Les Miens voit Roschdy Zem s’allier avec Maïwenn pour nous conter une histoire très personnelle, diablement attachante et formidablement interprétée.
Les Miens conclue une formidable année pour Roschdy Zem. L’acteur césarisé en 2020 pour son rôle de commissaire dans Roubaix, une lumière a aligné les projets hétéroclites de qualité, du passionnant thriller Enquête sur un scandale d’État de Thierry de Peretti, au lumineux drame de Rebecca Zlotowski, qui signait également son meilleur long-métrage avec Les Enfants des autres. Récemment observé dans une formidable comédie familiale, L’Innocent, de Louis Garrel, on le retrouve ici dans un drame intime sur le même thème. Et si la filmographie en tant que metteur en scène de l’acteur s’avère plus inégale, du très poignant Omar m’a tuer au raté Persona non grata, ce dernier signe avec Les Miens l’une de ses meilleures propositions.
Rupture(s)
Les Miens suit ainsi Moussa (Sami Bouajila), homme entièrement dévoué à sa famille, victime d’une violente commotion cérébrale le transfigurant en homme dénué d’émotion, parlant sans filtre et lâchant ses quatre vérités à tous ceux qui l’entourent. Refusant le dialogue, il ne communiquera plus qu’avec son frère Ryad (Roschdy Zem), son exact opposé. On trouve rapidement dans Les Miens une désarmante sincérité due à la finesse d’écriture et d’observation du duo Roschdy Zem et Maïwenn. Si l’on avait laissé l’actrice, scénariste et metteuse en scène dans un essai bien trop maladroit et nombriliste, son talent fait ici mouche tant tout paraît ici sonner juste.
D’un repas dominical a priori sans nuages, toutes les fêlures et les non-dits s’apprêtent déjà à fissurer ce lumineux tableau familial, et tout nous est déjà présenté avec une véritable acuité. Tout le casting est ainsi brillant, et c’est donc un réel plaisir que de retrouver Sami Bouajila dans une composition aussi brillante, oscillant entre le Docteur Jekyll et Mister Hyde, passant de l’effacement à un pétage de plomb salutaire et réjouissant. On avait ainsi rarement vu un drame familial aussi réussi depuis le Fête de Famille de Cédric Kahn où l’élément perturbateur était aussi celui qui permettait d’observer un tableau de famille bien plus sombre et fataliste, dont Les Miens choisit cependant la voie de la tendresse.
Crise salutaire
Le scénario de Roschdy Zem et de Maïwenn s’attèle ainsi à observer la destructrice absence de dialogue. La famille est ainsi présentée comme une troupe de comédiens jouant son propre rôle jusqu’à la crise. Chacun étouffe dans son propre costume, de la sœur à la maternité étouffante au frère homme d’image dont la prestation permanente gomme la moindre émotion. Les Miens creuse ainsi chaque personnage avec autant de fragilité que de tendresse, et les moments d’émotions paraissent ainsi précieux, même lorsqu’ils se passent dans des décors rebattus dans ce type de proposition, avec le fameux week-end en Normandie et son inévitable balade sur la plage.

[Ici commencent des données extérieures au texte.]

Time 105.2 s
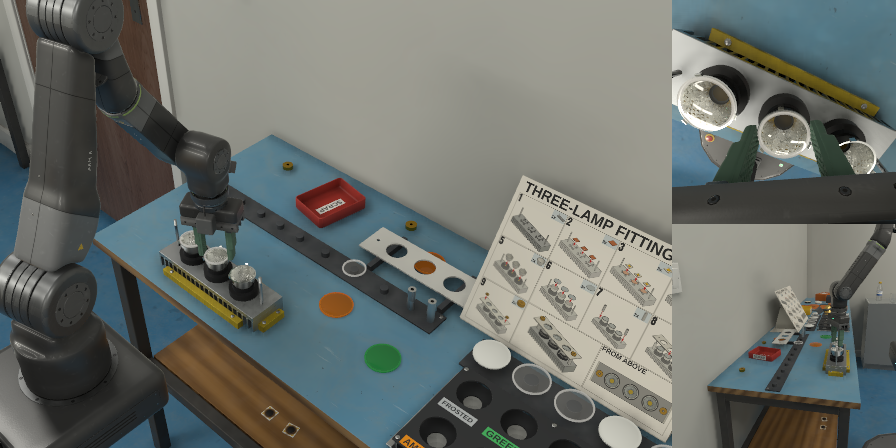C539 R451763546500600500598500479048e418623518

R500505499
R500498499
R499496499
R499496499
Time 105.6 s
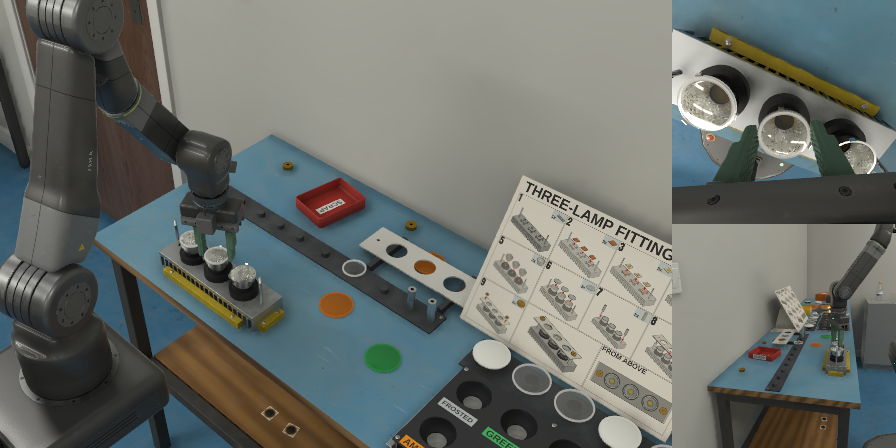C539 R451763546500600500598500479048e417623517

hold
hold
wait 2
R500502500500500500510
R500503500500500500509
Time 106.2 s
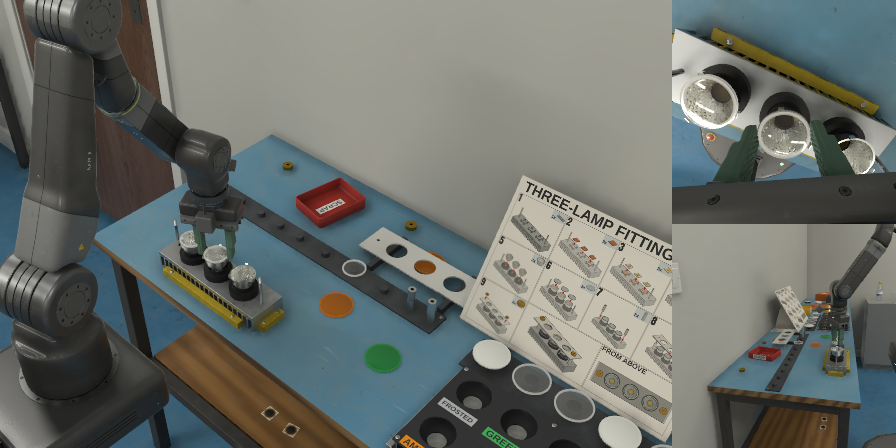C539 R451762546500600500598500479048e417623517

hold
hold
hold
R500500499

Les Miens respire ainsi l’authenticité. Parce qu’il est issu d’une histoire toute personnelle, on ressent un soin de chaque instant à croquer avec une infinie justesse la fragilité de chaque être et de l’étouffant rôle que l’on lui attribue. S’élevant bien aisément au-delà du conventionnel et nombriliste tableau familial, le long-métrage de Roschdy Zem observe ainsi une crise salutaire pour une déclaration d’amour familiale universelle, dévoilant avec talent et minutie une grande palette d’émotions. Du rire aux larmes, des costumes que l’on revêt, Les Miens déshabille et ausculte avec amour l’être humain dans tout ce qu’il a de plus beau et de plus fragile.
Les Miens est sorti le 23 novembre 2022.
Avis
Les Miens est de ces projets personnels dont la tendresse et la finesse d'écriture le transfigurent en une déclaration d'amour familiale à la fois intime et universelle. Porté par un magistral Sami Bouajila accompagné d'une troupe d'acteurs tout aussi fabuleuse, le long-métrage de Roschdy Zem est ainsi l'un de ses plus réussis et les plus attachants, auscultant avec une infinie justesse les rôles étouffants que chacun s'attribue pour une crise salutaire pétrie d'amour et de tendresse.